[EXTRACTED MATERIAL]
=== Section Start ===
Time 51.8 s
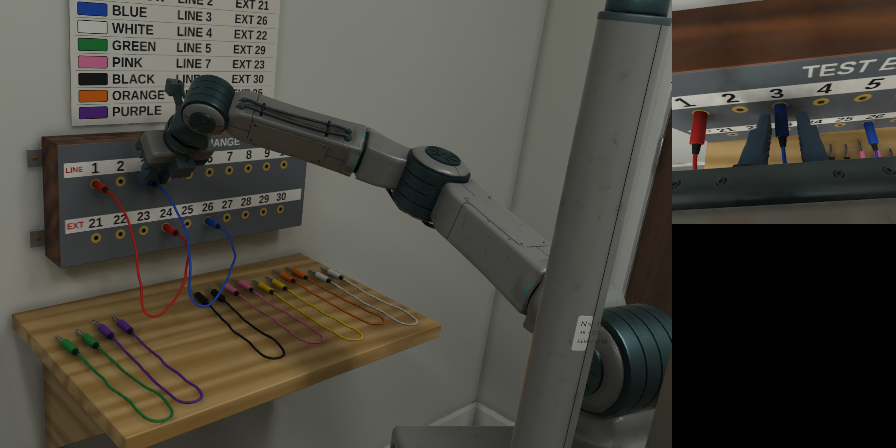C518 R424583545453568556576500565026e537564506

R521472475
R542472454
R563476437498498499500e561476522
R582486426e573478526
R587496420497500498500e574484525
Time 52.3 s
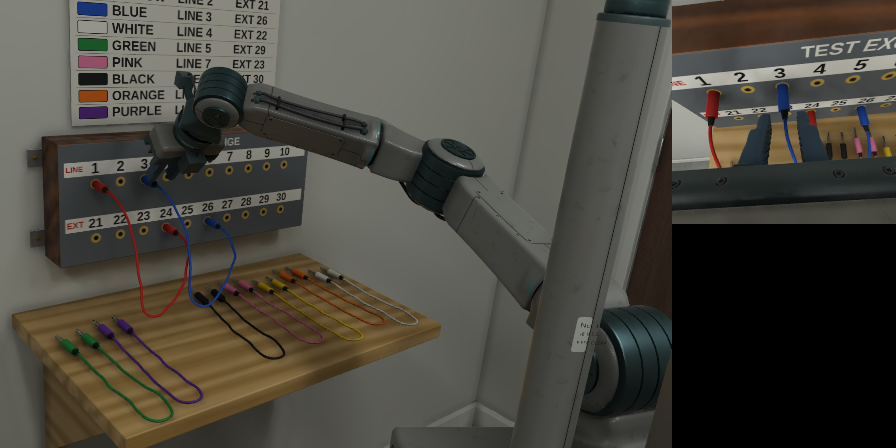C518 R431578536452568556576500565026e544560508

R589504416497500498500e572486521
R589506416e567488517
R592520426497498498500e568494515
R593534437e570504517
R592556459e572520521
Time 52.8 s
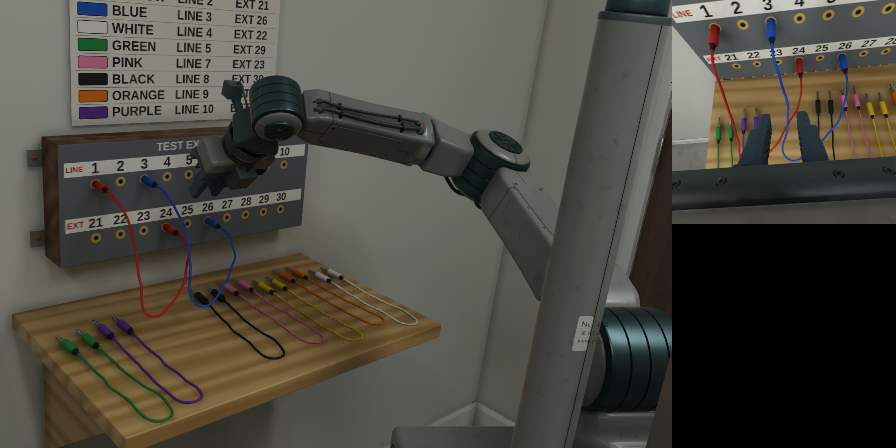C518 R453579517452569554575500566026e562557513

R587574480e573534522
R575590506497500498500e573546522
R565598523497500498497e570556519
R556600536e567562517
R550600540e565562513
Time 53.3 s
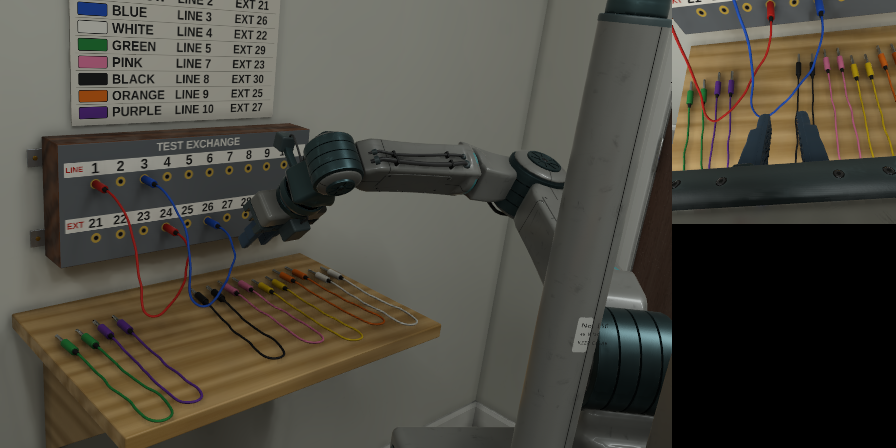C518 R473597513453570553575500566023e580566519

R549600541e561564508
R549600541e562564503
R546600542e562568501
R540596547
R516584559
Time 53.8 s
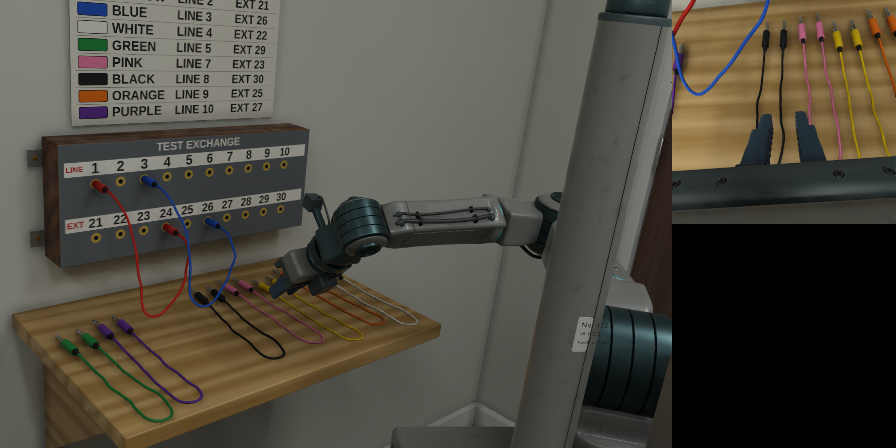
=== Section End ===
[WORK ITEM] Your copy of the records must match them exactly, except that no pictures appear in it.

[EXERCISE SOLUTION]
Time 51.8 s
C518 R424583545453568556576500565026e537564506

R521472475
R542472454
R563476437498498499500e561476522
R582486426e573478526
R587496420497500498500e574484525
Time 52.3 s
C518 R431578536452568556576500565026e544560508

R589504416497500498500e572486521
R589506416e567488517
R592520426497498498500e568494515
R593534437e570504517
R592556459e572520521
Time 52.8 s
C518 R453579517452569554575500566026e562557513

R587574480e573534522
R575590506497500498500e573546522
R565598523497500498497e570556519
R556600536e567562517
R550600540e565562513
Time 53.3 s
C518 R473597513453570553575500566023e580566519

R549600541e561564508
R549600541e562564503
R546600542e562568501
R540596547
R516584559
Time 53.8 s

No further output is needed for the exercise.